Inicio » Àmbit Geogràfic » Àfrica » Organización territorial y económica del Al-Ándalus

Organización territorial y económica del Al-Ándalus

En la época del Emirato y, sobre todo, del Califato, el territorio se organizó en seis grandes regiones (nabiya), tres interiores y tres fronterizas, todas con sus respectivas coras. Las demarcaciones o regiones interiores eran: Al-Gharb, que abarcaba la actual provincia de Huelva y el sur de Portugal; Al-Mawsat o tierras del centro, que se extendía por los valles del Guadalquivir y del Genil, más las zonas montañosas de Andalucía y el sur de la meseta; es decir, la antigua Bética; y Al-Sharq o tierra de oriente, que abarcaba el arco mediterráneo, desde la actual provincia de Murcia hasta Tortosa. Entre estas demarcaciones y los reinos cristianos se situaban las tres Marcas: al-Tagr al-Ala o Marca Superior (Zaragoza); al-Tagr al-Awsat o Marca Media (Toledo); y la al-Tagr al-Adna o Marca Inferior (Mérida). Estas Marcas se mantuvieron hasta la aparición de los Reinos de Taifas….

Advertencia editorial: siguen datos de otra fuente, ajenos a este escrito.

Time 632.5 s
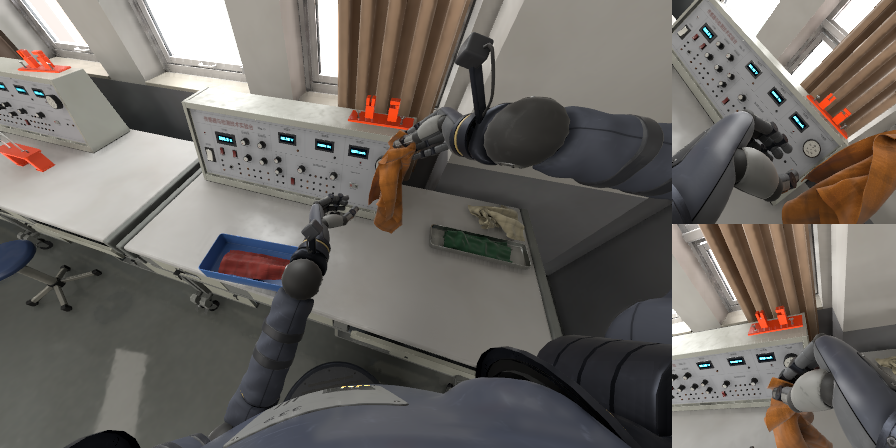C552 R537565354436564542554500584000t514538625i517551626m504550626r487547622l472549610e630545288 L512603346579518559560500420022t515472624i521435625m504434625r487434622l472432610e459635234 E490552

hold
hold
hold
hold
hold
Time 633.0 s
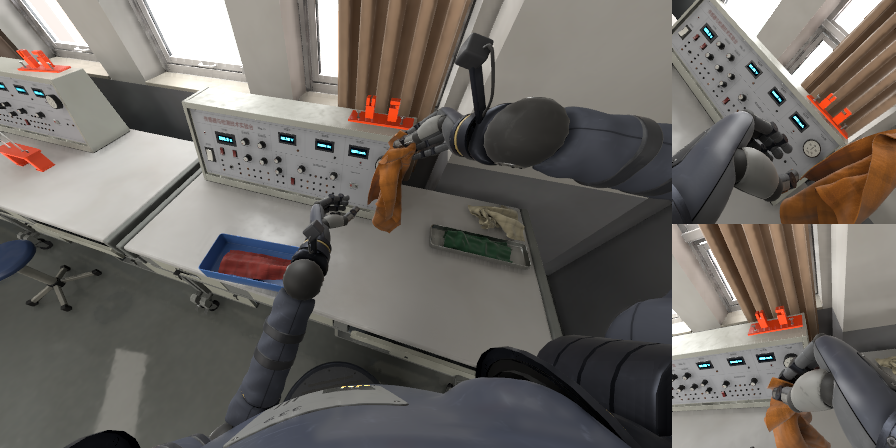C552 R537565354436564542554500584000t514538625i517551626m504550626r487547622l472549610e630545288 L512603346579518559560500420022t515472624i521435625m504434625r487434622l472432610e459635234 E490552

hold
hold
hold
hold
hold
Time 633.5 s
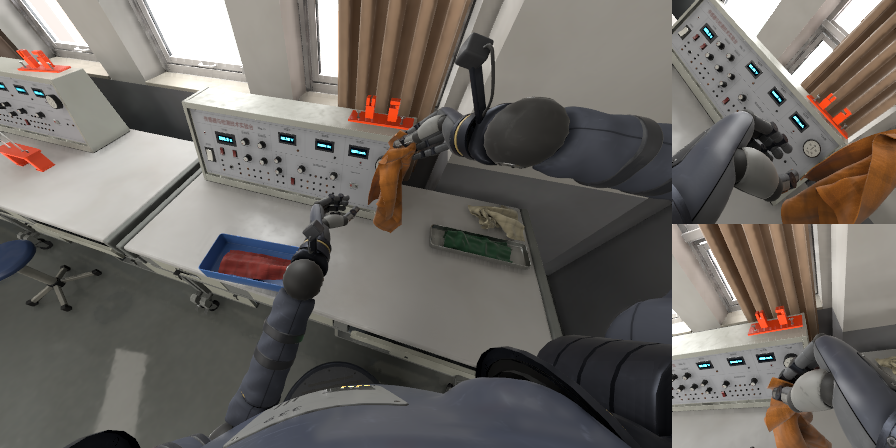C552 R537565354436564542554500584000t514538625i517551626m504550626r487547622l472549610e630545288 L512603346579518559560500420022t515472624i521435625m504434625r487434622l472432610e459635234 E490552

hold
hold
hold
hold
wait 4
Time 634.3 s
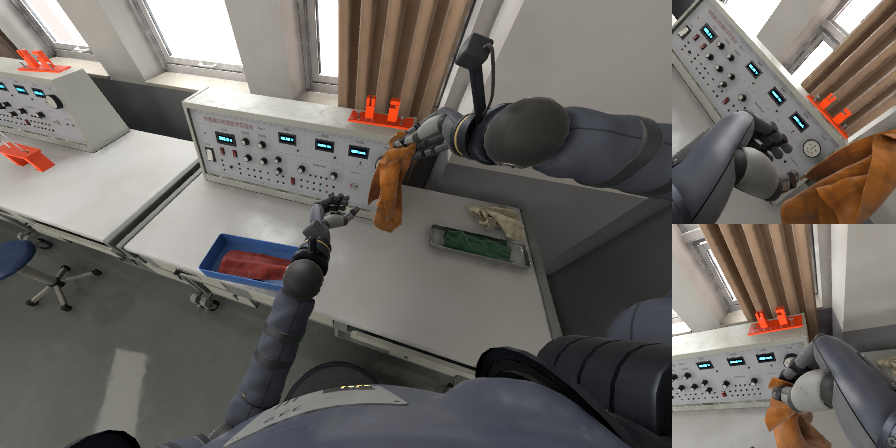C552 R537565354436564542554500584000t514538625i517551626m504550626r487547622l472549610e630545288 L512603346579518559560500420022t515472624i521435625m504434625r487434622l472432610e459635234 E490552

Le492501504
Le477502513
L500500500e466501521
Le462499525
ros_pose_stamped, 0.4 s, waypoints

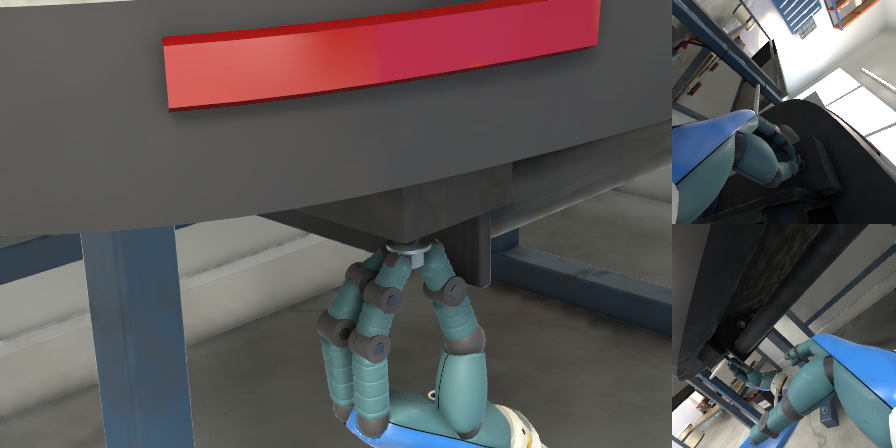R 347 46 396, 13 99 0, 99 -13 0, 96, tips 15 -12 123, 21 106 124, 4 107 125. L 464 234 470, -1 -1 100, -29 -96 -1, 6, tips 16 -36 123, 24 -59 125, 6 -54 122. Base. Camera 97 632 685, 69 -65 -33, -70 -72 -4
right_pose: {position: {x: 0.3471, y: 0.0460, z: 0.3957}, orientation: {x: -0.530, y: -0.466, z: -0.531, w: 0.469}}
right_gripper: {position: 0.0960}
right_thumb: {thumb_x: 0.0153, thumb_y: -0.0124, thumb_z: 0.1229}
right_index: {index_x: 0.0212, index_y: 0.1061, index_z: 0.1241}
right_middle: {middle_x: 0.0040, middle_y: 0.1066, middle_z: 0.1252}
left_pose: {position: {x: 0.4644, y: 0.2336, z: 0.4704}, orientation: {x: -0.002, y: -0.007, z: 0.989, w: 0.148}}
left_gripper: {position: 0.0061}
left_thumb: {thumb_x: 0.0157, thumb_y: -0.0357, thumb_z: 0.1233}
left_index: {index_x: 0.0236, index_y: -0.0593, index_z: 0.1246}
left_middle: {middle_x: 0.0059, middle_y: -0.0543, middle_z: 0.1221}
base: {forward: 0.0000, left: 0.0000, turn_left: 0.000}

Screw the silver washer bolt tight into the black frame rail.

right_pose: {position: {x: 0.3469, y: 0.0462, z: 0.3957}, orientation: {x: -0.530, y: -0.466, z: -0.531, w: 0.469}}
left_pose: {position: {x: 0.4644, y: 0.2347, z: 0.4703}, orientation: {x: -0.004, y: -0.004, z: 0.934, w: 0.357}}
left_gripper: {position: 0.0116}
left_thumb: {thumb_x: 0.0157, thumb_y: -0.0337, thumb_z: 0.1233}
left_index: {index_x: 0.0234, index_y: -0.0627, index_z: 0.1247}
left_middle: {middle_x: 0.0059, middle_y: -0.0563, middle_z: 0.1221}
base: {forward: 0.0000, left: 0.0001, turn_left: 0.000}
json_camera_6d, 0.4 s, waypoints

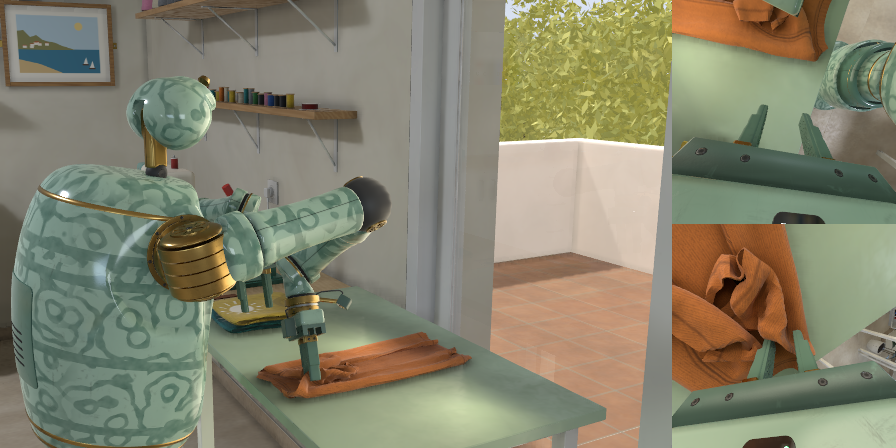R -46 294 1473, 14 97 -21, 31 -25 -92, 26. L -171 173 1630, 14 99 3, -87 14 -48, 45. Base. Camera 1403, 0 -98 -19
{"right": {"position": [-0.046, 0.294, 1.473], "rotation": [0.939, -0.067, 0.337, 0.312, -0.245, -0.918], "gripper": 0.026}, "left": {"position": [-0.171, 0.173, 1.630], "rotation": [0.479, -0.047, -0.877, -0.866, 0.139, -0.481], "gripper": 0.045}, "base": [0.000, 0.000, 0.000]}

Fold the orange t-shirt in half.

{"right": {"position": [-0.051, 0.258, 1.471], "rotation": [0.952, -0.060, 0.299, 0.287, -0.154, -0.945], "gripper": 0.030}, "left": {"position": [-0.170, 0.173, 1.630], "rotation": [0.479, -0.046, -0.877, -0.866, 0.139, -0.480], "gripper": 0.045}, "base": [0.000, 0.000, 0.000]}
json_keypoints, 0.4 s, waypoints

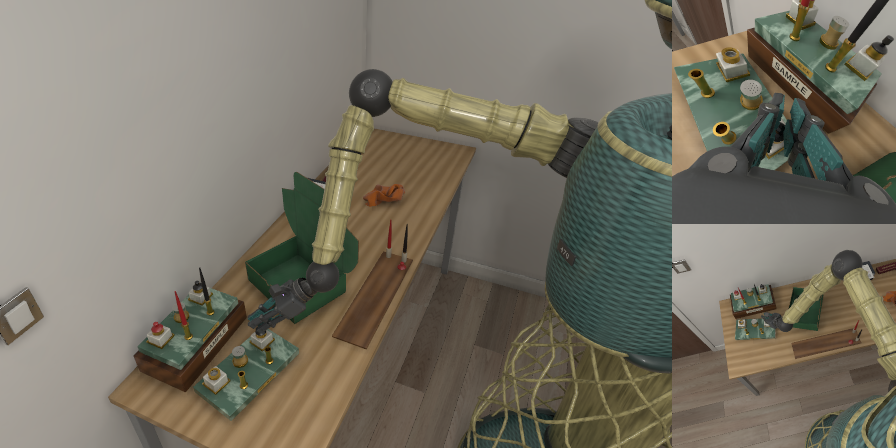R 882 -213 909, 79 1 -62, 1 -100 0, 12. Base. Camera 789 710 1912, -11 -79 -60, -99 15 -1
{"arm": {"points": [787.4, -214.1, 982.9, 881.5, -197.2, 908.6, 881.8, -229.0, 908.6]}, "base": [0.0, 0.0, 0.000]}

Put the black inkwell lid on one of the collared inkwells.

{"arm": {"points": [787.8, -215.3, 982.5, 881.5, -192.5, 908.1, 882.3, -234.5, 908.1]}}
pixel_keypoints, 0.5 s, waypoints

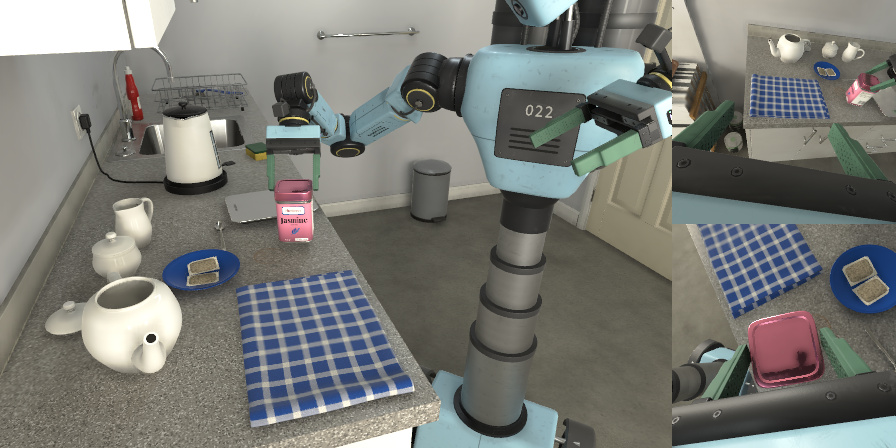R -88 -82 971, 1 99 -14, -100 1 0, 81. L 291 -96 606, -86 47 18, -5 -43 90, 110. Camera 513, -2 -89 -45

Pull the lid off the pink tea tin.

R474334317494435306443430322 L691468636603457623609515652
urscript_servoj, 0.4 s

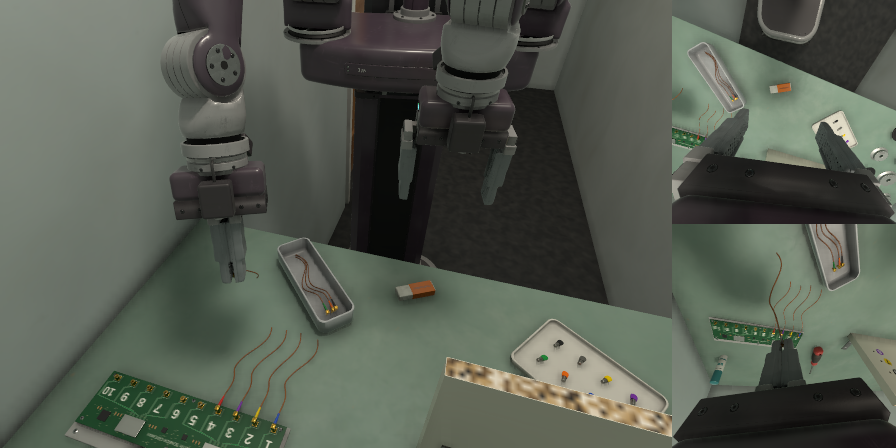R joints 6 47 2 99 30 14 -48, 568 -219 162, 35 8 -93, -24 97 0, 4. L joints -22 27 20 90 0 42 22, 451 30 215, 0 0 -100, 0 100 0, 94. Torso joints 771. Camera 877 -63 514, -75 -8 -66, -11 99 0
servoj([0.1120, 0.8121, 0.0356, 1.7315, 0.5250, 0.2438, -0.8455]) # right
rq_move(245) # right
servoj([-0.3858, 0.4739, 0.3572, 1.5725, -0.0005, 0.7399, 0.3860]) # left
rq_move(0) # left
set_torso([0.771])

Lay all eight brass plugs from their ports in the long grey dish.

Organización territorial y económica del Al-Ándalus

Cada Cora tenía atribuido un territorio con una capital, en la que residía un walí o gobernador, que habitaba en la parte fortificada de la ciudad, o alcazaba. En cada Cora había también un cadí o juez. Las “Marcas” o “thugur” (plural de thagr), en cambio, tenían a su frente un jefe militar llamado qa’id, cuya autoridad se superponía a las autoridades de las coras incluidas en la marca. Algunos autores consideran que las coras son herederas de las anteriores demarcaciones béticas. La demarcación suponía el ejercicio de determinados poderes políticos, administrativos, militares, económicos y judiciales. La Cora, como demarcación base, se usó prácticamente durante toda la existencia de al-Ándalus, aunque sólo se dispone de información completa en la época del Califato de Córdoba. Algunos autores cifran en 40 el número total de coras que llegó a haber en al-Ándalus, y otras fuentes establecen que su número, excluidas las pertenecientes a alguna de las Marcas, rondaría las 21-23 demarcaciones. Las Coras, a su vez, estaban divididas en demarcaciones menores, llamadas iqlim, que eran unidades de carácter económico-administrativo, cada una de ellas con un pueblo o castillo como cabecera. En los primeros tiempos de la colonización musulmana, dentro de cada Cora se establecieron los poblados en torno a castillos, denominados “hisn” (“husûn”, en plural), que actuaban como centros organizativos y defensores de un cierto ámbito territorial, denominado “Yûz” (“Ayzâ”, en plural). Esta estructura administrativa se mantiene invariable hasta el siglo X, en que los distritos se modifican, aumentando mucho su tamaño, denominándose “aqâlîm” (“iqlîm”, en singular). En otros momentos históricos, la organización en Coras se sustituyó por otro tipo de demarcaciones, como la Taha, propia del Reino Nazarí de Granada.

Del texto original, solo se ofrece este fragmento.